Greenbrier Mall
- Location: Chesapeake, Virginia, United States
- Coordinates: 36°46′45.6″N 76°13′38.8″W﻿ / ﻿36.779333°N 76.227444°W
- Address: 1401 Greenbrier Parkway South
- Opened: October 7, 1981; 44 years ago
- Developer: Homart Development
- Management: CBRE
- Owner: CBRE
- Floor area: 898,416 square feet (83,465.6 m^{2})
- Floors: 2
- Website: greenbriermall.com

= Greenbrier Mall =

Greenbrier Mall is a nearly 900,000 sqft regional mall in Chesapeake, Virginia, United States in the Hampton Roads metropolitan area. The mall has a hillside terrain, with entries on both upper and lower levels. It serves communities on the East Coast in the states of Virginia and North Carolina.

==History==
The mall's original anchors were Miller & Rhoads (sold to Hecht's in 1990) and Sears. Hess's was added in 1987. Leggett, a division of Belk, opened on September 7, 1988.

Proffitt's, which acquired the former Hess's in 1993, was sold to Dillard's in 1996. The Leggett store briefly operated as Belk before it was traded to Dillard's in 1998 as part of a mutual exchange. The former Belk became a men's and children's auxiliary store.

In 2003, Greenbrier Mall underwent an extensive renovation. Dillard's consolidated both stores to the former Proffitt's at the east end with a 160000 sqft reconstruction. In addition, the mall received a new color scheme and its current "G" mall logo, and the former Leggett/Belk/Dillard's building was converted to JCPenney.

In April 2004, during the renovation, CBL & Associates acquired the mall from Gregory Greenfield & Associates, Ltd. for $102.5 million. A year later, the new JCPenney department store was completed, and officially opened at the north end of the mall. In 2006, as part of a nationwide transition, Hecht's was rebranded as Macy's.

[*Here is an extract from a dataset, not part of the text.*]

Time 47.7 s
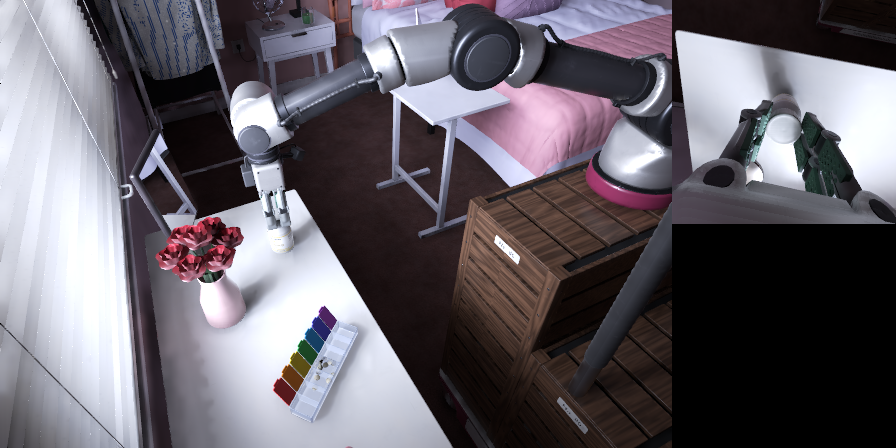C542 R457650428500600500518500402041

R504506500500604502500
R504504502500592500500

In 2015, Sears Holdings spun off 235 of its properties, including the Sears at Greenbrier Mall, into Seritage Growth Properties.

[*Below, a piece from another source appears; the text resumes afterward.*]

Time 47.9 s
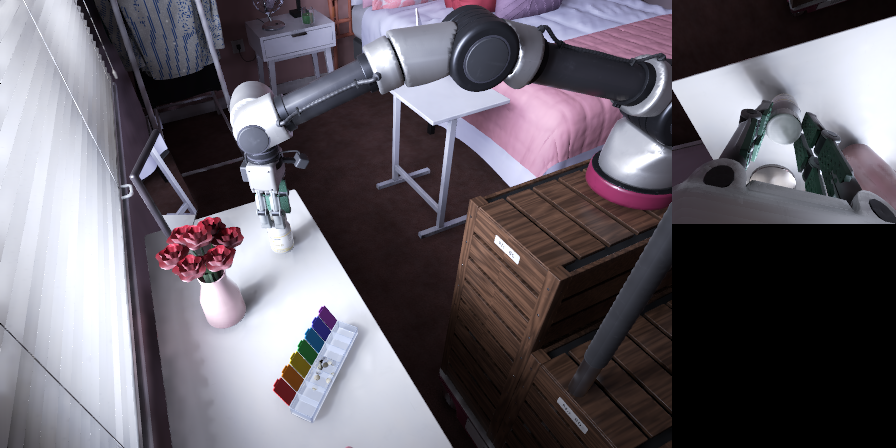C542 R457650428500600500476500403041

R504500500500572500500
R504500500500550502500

On June 28, 2018, Sears announced that its store would be closing as part of a plan to close 78 stores nationwide. The store closed in September 2018.

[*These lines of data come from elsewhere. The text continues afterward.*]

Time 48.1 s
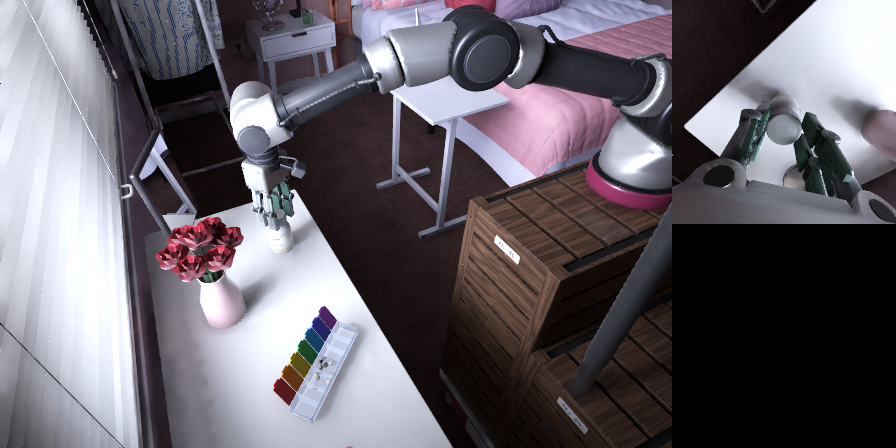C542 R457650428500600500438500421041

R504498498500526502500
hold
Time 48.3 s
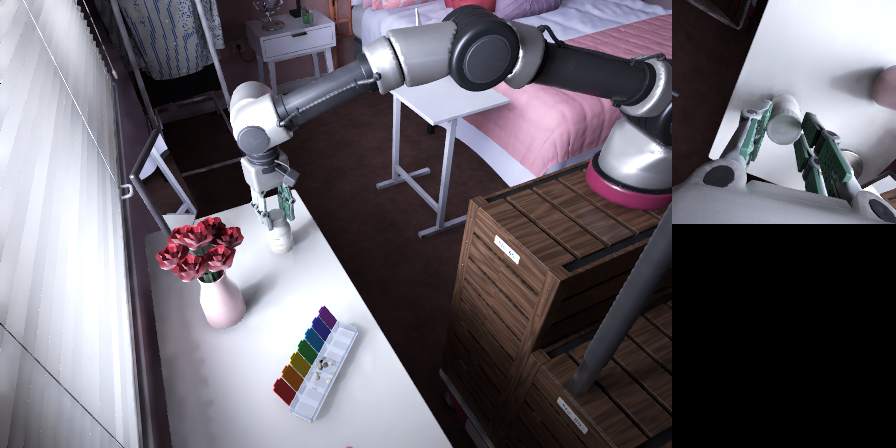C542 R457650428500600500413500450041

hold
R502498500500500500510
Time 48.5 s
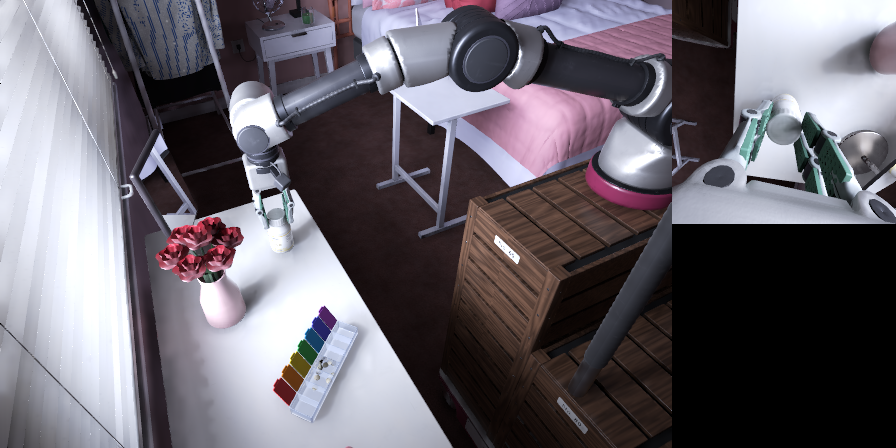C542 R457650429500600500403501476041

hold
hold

In 2019, Gameworks, formerly Jillians, announced it would move to MacArthur Center by spring 2020.
However the plans were shelved due to the closure of all (except 1) of their locations.

In 2020, a Rosie's Gaming Emporium, a bar, four restaurants, and a hotel was proposed to take the lot formerly occupied by Sears. On September 15, 2020, Chesapeake City Council withdrew the proposal because of traffic concerns on two intersections along Greenbrier Pkwy, Crosssways Blvd, and Eden Way North.

On March 10, 2022, the mall was placed into receivership with CBL & Associates anticipating returning the property to the lender. The property officially transferred to the lender in October 2022.

On February 27, 2025, a three-day auction began for Greenbrier Mall. On April 4, 2025, Michael Sifen through Sifen's company, Sifen, Inc, was announced as winner of the auction.

In January, 2026, plans were announced to convert the former Sears anchor space into a Costco wholesale store along with a gas station. The new store is expected to employ 200 people and open sometime in 2027.